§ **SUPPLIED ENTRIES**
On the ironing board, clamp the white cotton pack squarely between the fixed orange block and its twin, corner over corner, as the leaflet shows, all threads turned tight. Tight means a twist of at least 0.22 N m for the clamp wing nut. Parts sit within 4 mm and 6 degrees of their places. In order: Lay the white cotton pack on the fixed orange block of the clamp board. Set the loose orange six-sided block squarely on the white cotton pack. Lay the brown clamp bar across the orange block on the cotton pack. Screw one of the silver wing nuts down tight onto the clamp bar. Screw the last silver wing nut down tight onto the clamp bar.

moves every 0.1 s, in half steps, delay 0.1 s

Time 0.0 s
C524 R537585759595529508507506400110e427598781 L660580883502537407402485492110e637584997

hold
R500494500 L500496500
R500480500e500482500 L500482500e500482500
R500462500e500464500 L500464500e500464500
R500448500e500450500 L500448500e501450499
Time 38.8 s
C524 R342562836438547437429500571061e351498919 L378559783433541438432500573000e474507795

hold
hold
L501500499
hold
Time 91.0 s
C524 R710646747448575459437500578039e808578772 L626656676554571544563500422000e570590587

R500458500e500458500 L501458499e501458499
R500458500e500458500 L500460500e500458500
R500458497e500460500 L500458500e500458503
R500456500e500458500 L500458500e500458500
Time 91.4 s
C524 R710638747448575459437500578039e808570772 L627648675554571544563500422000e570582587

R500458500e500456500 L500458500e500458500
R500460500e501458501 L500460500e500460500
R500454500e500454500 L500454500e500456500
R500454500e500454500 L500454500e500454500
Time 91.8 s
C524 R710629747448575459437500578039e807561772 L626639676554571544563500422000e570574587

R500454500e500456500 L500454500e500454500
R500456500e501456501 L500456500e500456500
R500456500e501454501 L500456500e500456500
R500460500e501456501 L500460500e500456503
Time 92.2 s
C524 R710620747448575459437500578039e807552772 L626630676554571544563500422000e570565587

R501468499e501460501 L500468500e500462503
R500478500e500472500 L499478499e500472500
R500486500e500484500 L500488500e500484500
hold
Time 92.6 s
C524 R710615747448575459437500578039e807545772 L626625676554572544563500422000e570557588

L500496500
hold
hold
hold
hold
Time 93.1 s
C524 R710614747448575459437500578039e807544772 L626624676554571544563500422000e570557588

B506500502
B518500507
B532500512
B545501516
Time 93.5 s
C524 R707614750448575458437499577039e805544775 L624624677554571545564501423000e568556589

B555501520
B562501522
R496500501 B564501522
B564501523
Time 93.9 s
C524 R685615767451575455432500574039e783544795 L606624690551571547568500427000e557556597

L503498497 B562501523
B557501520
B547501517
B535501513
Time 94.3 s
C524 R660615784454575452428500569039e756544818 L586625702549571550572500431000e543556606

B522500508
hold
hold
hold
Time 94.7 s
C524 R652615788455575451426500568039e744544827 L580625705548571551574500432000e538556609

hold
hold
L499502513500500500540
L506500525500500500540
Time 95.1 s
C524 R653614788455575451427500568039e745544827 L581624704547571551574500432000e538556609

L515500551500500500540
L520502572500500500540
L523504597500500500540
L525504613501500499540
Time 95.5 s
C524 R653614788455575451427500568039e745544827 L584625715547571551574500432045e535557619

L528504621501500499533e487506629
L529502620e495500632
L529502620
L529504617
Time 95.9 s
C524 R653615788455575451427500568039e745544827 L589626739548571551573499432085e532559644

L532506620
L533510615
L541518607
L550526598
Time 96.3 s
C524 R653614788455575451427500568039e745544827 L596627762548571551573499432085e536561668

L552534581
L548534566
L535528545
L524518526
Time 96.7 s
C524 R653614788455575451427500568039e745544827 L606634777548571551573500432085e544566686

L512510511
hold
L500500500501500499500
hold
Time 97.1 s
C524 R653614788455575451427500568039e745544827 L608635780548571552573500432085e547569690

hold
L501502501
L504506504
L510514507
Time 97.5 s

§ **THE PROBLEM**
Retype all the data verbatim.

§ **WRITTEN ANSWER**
On the ironing board, clamp the white cotton pack squarely between the fixed orange block and its twin, corner over corner, as the leaflet shows, all threads turned tight. Tight means a twist of at least 0.22 N m for the clamp wing nut. Parts sit within 4 mm and 6 degrees of their places. In order: Lay the white cotton pack on the fixed orange block of the clamp board. Set the loose orange six-sided block squarely on the white cotton pack. Lay the brown clamp bar across the orange block on the cotton pack. Screw one of the silver wing nuts down tight onto the clamp bar. Screw the last silver wing nut down tight onto the clamp bar.

moves every 0.1 s, in half steps, delay 0.1 s

Time 0.0 s
C524 R537585759595529508507506400110e427598781 L660580883502537407402485492110e637584997

hold
R500494500 L500496500
R500480500e500482500 L500482500e500482500
R500462500e500464500 L500464500e500464500
R500448500e500450500 L500448500e501450499
Time 38.8 s
C524 R342562836438547437429500571061e351498919 L378559783433541438432500573000e474507795

hold
hold
L501500499
hold
Time 91.0 s
C524 R710646747448575459437500578039e808578772 L626656676554571544563500422000e570590587

R500458500e500458500 L501458499e501458499
R500458500e500458500 L500460500e500458500
R500458497e500460500 L500458500e500458503
R500456500e500458500 L500458500e500458500
Time 91.4 s
C524 R710638747448575459437500578039e808570772 L627648675554571544563500422000e570582587

R500458500e500456500 L500458500e500458500
R500460500e501458501 L500460500e500460500
R500454500e500454500 L500454500e500456500
R500454500e500454500 L500454500e500454500
Time 91.8 s
C524 R710629747448575459437500578039e807561772 L626639676554571544563500422000e570574587

R500454500e500456500 L500454500e500454500
R500456500e501456501 L500456500e500456500
R500456500e501454501 L500456500e500456500
R500460500e501456501 L500460500e500456503
Time 92.2 s
C524 R710620747448575459437500578039e807552772 L626630676554571544563500422000e570565587

R501468499e501460501 L500468500e500462503
R500478500e500472500 L499478499e500472500
R500486500e500484500 L500488500e500484500
hold
Time 92.6 s
C524 R710615747448575459437500578039e807545772 L626625676554572544563500422000e570557588

L500496500
hold
hold
hold
hold
Time 93.1 s
C524 R710614747448575459437500578039e807544772 L626624676554571544563500422000e570557588

B506500502
B518500507
B532500512
B545501516
Time 93.5 s
C524 R707614750448575458437499577039e805544775 L624624677554571545564501423000e568556589

B555501520
B562501522
R496500501 B564501522
B564501523
Time 93.9 s
C524 R685615767451575455432500574039e783544795 L606624690551571547568500427000e557556597

L503498497 B562501523
B557501520
B547501517
B535501513
Time 94.3 s
C524 R660615784454575452428500569039e756544818 L586625702549571550572500431000e543556606

B522500508
hold
hold
hold
Time 94.7 s
C524 R652615788455575451426500568039e744544827 L580625705548571551574500432000e538556609

hold
hold
L499502513500500500540
L506500525500500500540
Time 95.1 s
C524 R653614788455575451427500568039e745544827 L581624704547571551574500432000e538556609

L515500551500500500540
L520502572500500500540
L523504597500500500540
L525504613501500499540
Time 95.5 s
C524 R653614788455575451427500568039e745544827 L584625715547571551574500432045e535557619

L528504621501500499533e487506629
L529502620e495500632
L529502620
L529504617
Time 95.9 s
C524 R653615788455575451427500568039e745544827 L589626739548571551573499432085e532559644

L532506620
L533510615
L541518607
L550526598
Time 96.3 s
C524 R653614788455575451427500568039e745544827 L596627762548571551573499432085e536561668

L552534581
L548534566
L535528545
L524518526
Time 96.7 s
C524 R653614788455575451427500568039e745544827 L606634777548571551573500432085e544566686

L512510511
hold
L500500500501500499500
hold
Time 97.1 s
C524 R653614788455575451427500568039e745544827 L608635780548571552573500432085e547569690

hold
L501502501
L504506504
L510514507
Time 97.5 s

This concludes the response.